With the rapid adoption of technology into today’s organizational culture, data collection and analysis is becoming a common component of the way we do business. However, this new reliance on data brings a new host of challenges, including how to combine and share this information across the organization in order to get as much value out of it as possible.
Every department has unique data needs, and while it’s important to analyze the data for individual departments, managers and leadership need to aggregate departmental data to gauge the overall health of the organization.
There can be huge differences in how departments structure and format their data. So, while combining multiple data sources has significant advantages, the disjointed nature of departmental data formats has led some organizations to rely on a less than ideal “top down” or “one size fits all” approach to analysis. In some cases this approach can work, but it often forces the organization to follow an architecture that reduces the data’s usefulness within each department.
Attempting to simplify the process by generalization may support the manager’s agenda, but the end results are not nearly as specific or as meaningful as they could be.
So, how can organizations ensure data and its analysis serves the greatest number of departments and people as possible, while still benefiting the business as a whole? Below are several ideas to consider:
Determine which questions need to be answered.
First and foremost, data has to help us answer questions. It is essential to clearly articulate which questions are more critical to managers and business units, and to ensure that data can be captured to support those.
Establish similar terminologies.
Despite the likelihood that each department has its own unique culture and terminology, organizations should strive to use a similar language across the board. This will help promote cross-communication and maintain a certain degree of data integrity for managers. Where this is not possible, organizations should develop a “translation table,” (i.e. a “Rosetta Stone” for the business) which can serve as the key to understanding the different terminologies.

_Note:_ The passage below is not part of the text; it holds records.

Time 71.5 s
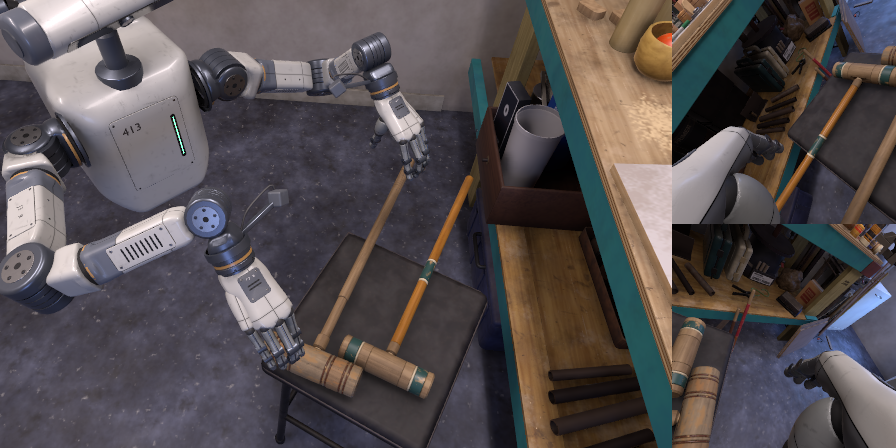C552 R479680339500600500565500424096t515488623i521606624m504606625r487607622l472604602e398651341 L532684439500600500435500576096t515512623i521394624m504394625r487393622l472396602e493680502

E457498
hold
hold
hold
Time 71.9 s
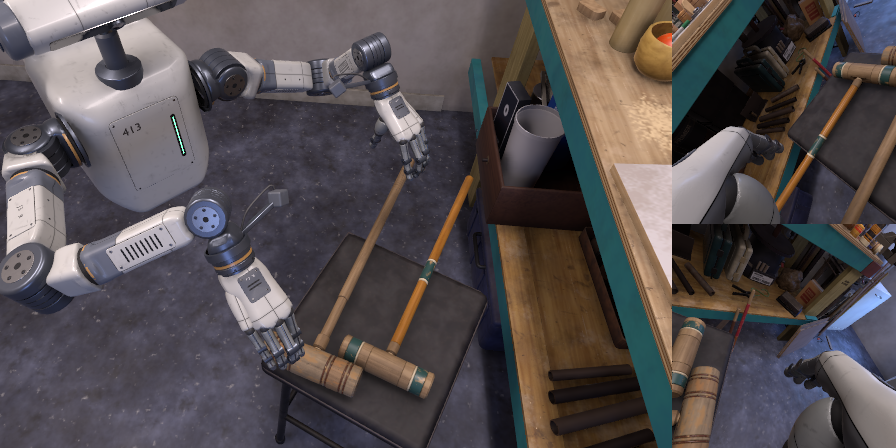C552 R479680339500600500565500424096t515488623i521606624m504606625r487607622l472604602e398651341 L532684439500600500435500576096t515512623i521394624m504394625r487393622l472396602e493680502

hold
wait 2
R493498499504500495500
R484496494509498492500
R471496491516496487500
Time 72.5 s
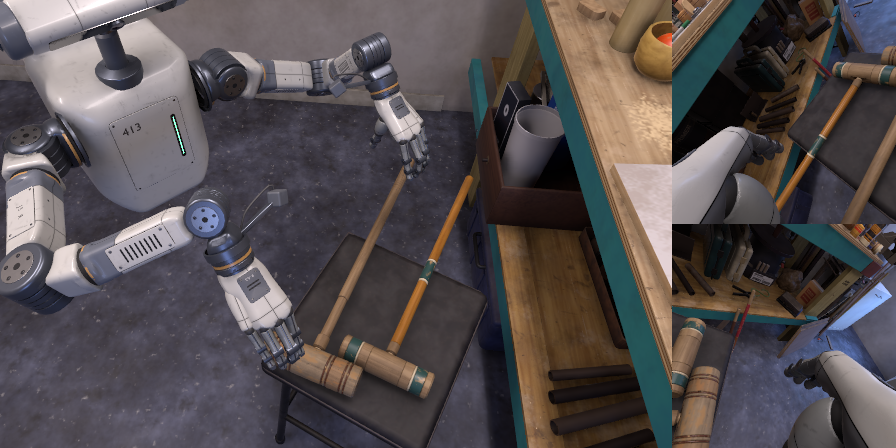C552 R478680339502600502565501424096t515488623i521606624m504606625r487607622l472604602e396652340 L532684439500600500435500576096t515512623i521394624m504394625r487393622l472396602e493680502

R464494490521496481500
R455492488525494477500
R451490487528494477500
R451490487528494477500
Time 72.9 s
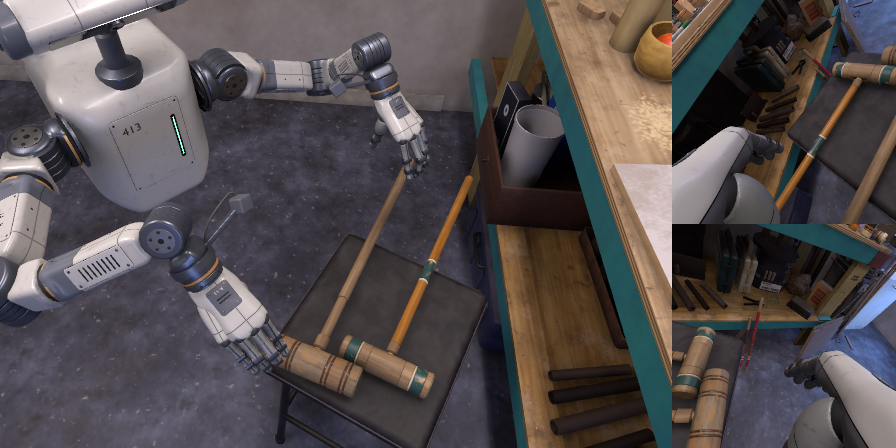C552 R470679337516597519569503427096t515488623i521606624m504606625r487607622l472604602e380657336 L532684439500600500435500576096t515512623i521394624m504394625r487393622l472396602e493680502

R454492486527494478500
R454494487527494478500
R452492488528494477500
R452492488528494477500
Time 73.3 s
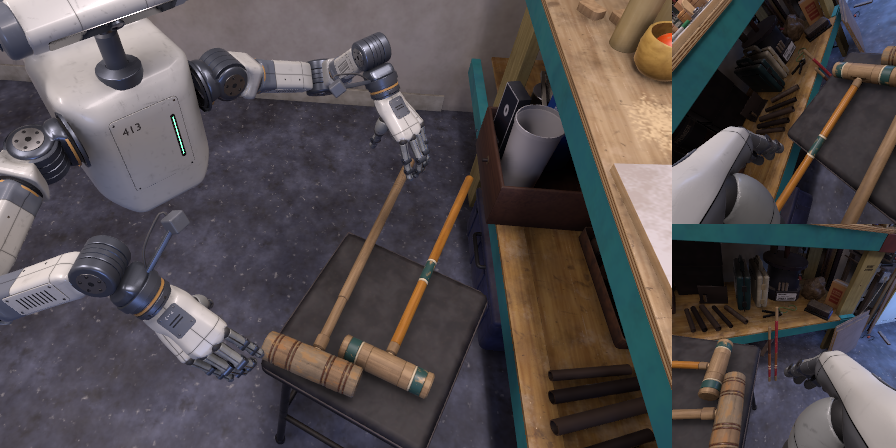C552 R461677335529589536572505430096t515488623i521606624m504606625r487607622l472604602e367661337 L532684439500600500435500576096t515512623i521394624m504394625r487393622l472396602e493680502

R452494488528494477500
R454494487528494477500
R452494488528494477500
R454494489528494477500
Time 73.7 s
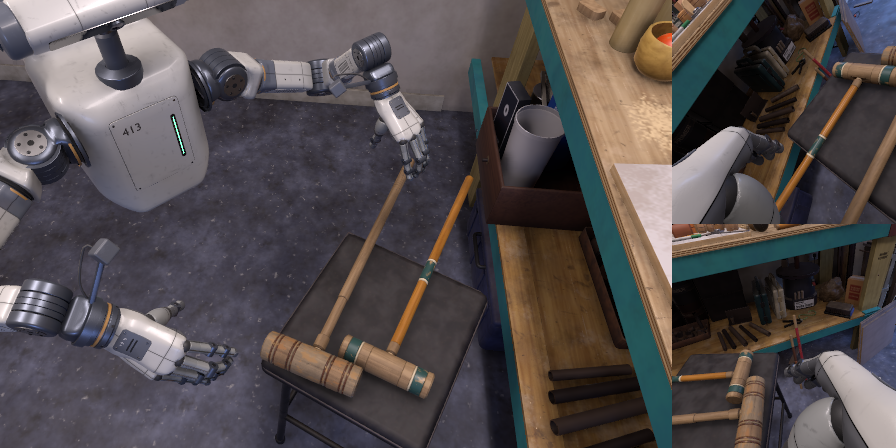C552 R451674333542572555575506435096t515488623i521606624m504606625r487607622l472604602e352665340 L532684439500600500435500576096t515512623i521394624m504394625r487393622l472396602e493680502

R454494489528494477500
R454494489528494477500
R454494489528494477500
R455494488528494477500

Agree to a common set of core variables.
Each department has its own set of questions that will require a unique set of data, but managers need to address questions that span departments. To ensure they can, organizations should agree on a core set of variables that each department will collect. This can be something as simple as time, location, identification number, costs, and labor hours, etc. The key is to agree on how these variables will be defined and documented. Yes – that could require a bit of time and finesse. While this may be the most taxing part of the process, it is the most critical in the data decentralization process.
In an ideal world, individual departments and leadership would easily find a compromise for their various data needs. On the one hand, each business silo need data that is specifically relevant to their operations. On the other hand, managers need data sets that address broader questions and issues. If the overriding concern is real usefulness in the data, the time it takes to create systems that allow for both will be well worth effort.
How is your organization decentralizing data to inform your culture?